Other examples of the growing ties abound.
Cubbers Restaurant on Bristol’s Main Street opened up its doors to Zeno Mountain’s campers in early July for a full-fledged pizza party. The restaurant provided free of charge pizza-making instruction, all of the ingredients, and the space.
When the camp gets hot during the dog days of summer and doesn’t want to haul over to Lake Dunmore, Starksboro resident Bob Hall opens up his pond to give the Zeno gang a fresh dip of neighborly love and cool relief.
And then there’s Middlebury’s Rouse Tire Sales, which sent some of its guys to lend a hand after hours on a Saturday because the Zeno bus ran a flat on River Road. They fixed the problem and told Will to bring the bus in the next day for some maintenance.
So Will went back, and the team at Rouse gave the vehicle a thorough tune-up.
“There was a lot of labor and parts involved, and afterwards when I went in to pay the bill, the owner John Rouse took it, tore it up and said you guys are all set. There was just this surge of altruism, and that’s a really good example of how the community has consistently helped us out,” said Will.
Over the past three years, the camp has made some improvements. The Halbys worked with renowned treehouse architect James “B’fer” Roth to build a total of six treehouse cabins, paved the paths to make them more wheelchair accessible, added an outdoor patio off the main dining room, and installed composting toilets.
But as the structural elements of the camp have changed, Zeno’s philosophic backbone has remained the same by continuing to celebrate people’s differences through a bond of friendship.

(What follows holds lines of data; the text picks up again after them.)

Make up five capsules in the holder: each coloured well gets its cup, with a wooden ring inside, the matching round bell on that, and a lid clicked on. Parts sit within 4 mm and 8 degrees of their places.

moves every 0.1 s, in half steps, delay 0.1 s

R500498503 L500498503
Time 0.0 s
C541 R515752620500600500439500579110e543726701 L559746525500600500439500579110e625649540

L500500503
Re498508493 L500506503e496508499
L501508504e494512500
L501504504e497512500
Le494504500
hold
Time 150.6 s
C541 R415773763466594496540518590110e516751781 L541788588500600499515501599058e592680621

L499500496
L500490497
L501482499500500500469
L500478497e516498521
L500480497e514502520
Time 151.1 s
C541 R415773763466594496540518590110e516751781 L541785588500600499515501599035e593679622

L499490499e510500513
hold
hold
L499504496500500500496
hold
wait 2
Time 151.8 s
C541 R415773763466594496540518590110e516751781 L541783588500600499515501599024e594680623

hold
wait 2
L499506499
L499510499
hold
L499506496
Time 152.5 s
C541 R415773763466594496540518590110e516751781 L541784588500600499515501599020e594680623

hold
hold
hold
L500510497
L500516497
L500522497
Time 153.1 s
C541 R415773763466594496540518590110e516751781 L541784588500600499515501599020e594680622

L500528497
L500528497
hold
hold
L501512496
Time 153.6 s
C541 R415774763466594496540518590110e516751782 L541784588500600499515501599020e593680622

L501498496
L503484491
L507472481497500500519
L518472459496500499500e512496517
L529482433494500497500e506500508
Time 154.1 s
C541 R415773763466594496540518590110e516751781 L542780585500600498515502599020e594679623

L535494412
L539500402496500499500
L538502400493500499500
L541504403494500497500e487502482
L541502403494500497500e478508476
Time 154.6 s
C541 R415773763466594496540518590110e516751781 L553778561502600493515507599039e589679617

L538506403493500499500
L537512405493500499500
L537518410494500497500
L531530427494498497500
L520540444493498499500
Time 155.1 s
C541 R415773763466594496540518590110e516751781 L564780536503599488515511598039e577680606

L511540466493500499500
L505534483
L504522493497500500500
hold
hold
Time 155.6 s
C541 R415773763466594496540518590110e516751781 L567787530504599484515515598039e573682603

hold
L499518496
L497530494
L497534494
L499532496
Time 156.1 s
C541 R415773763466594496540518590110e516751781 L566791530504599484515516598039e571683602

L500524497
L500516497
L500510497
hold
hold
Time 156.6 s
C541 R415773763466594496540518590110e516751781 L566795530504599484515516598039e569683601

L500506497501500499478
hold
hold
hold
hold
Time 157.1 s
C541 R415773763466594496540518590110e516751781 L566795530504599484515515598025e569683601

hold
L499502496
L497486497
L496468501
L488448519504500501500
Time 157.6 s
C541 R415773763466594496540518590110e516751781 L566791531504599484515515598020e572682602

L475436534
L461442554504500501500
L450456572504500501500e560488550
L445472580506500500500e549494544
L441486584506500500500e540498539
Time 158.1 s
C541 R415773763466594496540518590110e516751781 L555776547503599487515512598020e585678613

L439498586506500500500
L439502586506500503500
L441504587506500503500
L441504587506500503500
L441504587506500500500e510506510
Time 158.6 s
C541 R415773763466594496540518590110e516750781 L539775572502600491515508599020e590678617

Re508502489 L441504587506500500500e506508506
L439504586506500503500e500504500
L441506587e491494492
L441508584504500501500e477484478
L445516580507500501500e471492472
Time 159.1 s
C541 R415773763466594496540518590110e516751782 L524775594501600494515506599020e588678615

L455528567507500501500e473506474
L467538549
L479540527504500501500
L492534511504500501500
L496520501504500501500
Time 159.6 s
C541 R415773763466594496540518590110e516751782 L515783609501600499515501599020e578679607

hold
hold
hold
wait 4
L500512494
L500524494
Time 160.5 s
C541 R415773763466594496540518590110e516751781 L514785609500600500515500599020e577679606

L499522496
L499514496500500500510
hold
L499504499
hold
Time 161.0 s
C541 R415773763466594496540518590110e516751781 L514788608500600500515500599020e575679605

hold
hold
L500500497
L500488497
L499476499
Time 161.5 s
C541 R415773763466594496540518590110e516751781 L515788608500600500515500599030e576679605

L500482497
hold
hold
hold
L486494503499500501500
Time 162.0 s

“We don’t coddle people,” said Will. “We actually celebrate their diversity. We think the way that Billy, who has cerebral palsy, dances is really interesting. We’re not going to try and ask Billy to dance like somebody who doesn’t have cerebral palsy. I can’t dance like Billy because I don’t have what society deems a disability. (But) We think Billy has an amazing ability to move in a certain way.”
So what do the 50 campers who climb up to Lincoln each summer think?
If first-year camper A.J. Murray, 28, of Atlanta is any indication, then they’re likely missing Zeno Mountain already.
“If I searched a thousand years, I’d never find the words to describe my experience at Zeno Farm. It was nothing short of a miracle,” he said. “I have treasures from (these) past days that I will be able to think about for the rest of my life … (My friends at Zeno Mountain) have opened up my eyes and showed me the scope of my potential, and for that I will be forever thankful.”